Ethan Hawke plays the Reverend Toller, resident priest of the titular church, an ancient clapboard affair that these days is more a haunt for tourists and souvenir-collectors than an actual congregation. Toller has experienced some misery in his recent past – his son, a soldier, died on active service in Iraq, and Toller’s marriage has subsequently failed because of that loss. It’s clear he’s been given this post mostly out of sympathy and he’s doing his level best to handle the role, but he’s increasingly troubled by the fact that his church is just a small part of a much bigger concern called Abundant Life, whose major benefactor is one Edward Balq (Michael Gaston), a local businessman who has his fingers in some very dodgy – and environmentally damaging – enterprises. To add to his problems, Reverend Toller is suffering from some kind of intestinal cancer and is existing mostly on a diet of whisky and Pepto Bismol.

Then he’s approached by young parishioner, Mary (Amanda Seyfried, taking a break from her usual more lightweight roles). She is pregnant but deeply concerned about her partner, Michael (Philip Ettinger), an environmental activist, who is clearly having doubts about bringing a child into such a troubled world. Toller agrees to talk to the young man and finds himself increasingly agreeing with Michael’s point of view. As events develop, he is also irresistibly drawn to Mary herself. And, as he struggles to deal with that realisation, he begins to contemplate an act of unspeakable violence…

This is an extremely dour and sombre film, shot in desaturated colour and projected in an almost square 1:37:1 ratio.
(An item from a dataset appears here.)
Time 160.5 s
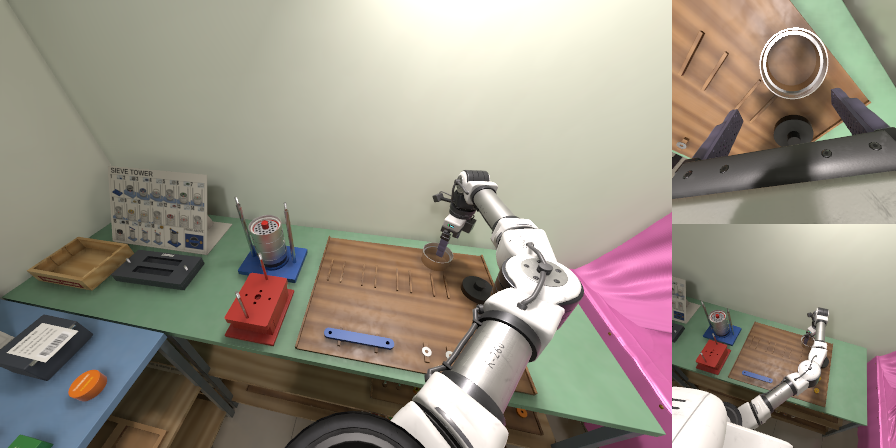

The interiors of Toller’s house are distressingly bare and there’s a strange, almost subliminal score, courtesy of Brian Williams, that seems to amp up the sense of alienation we share with him. Hawke is excellent in the title role and the central premise of the aspirations of the church having to bow down in the face of big business are deftly explored. It’s by no means a perfect film – and I can’t help feeling that some of the praise that’s been lavished upon it may have been somewhat exaggerated – but it’s compelling enough to see you through to its odd and profoundly unsettling conclusion. Is it possible for a priest to maintain his faith in such a corrupt and devastated world? Does religion even have a place in it? Schrader’s film is brave enough to ask the questions, even if it can’t quite supply the answers.